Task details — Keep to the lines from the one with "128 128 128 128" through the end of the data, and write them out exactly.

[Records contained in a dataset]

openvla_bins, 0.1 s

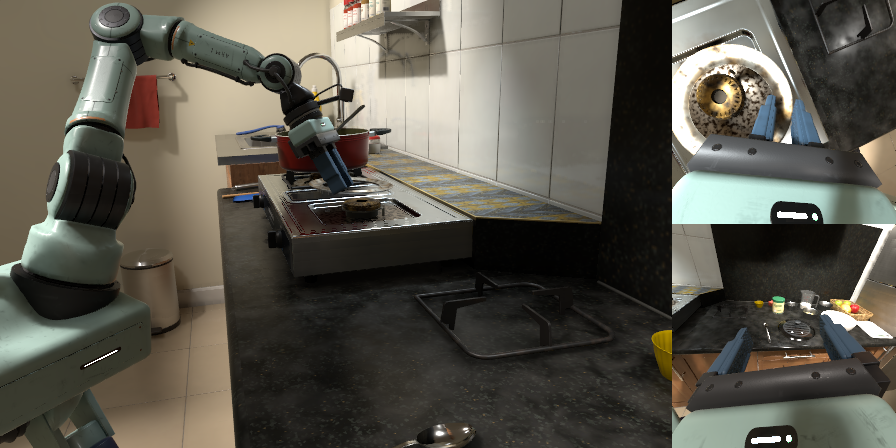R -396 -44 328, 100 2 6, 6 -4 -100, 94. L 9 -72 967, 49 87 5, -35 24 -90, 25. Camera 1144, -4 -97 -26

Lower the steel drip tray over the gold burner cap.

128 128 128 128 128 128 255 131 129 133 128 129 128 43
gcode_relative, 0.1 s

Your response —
128 128 128 128 128 128 255 131 129 133 128 129 128 43
gcode_relative, 0.1 s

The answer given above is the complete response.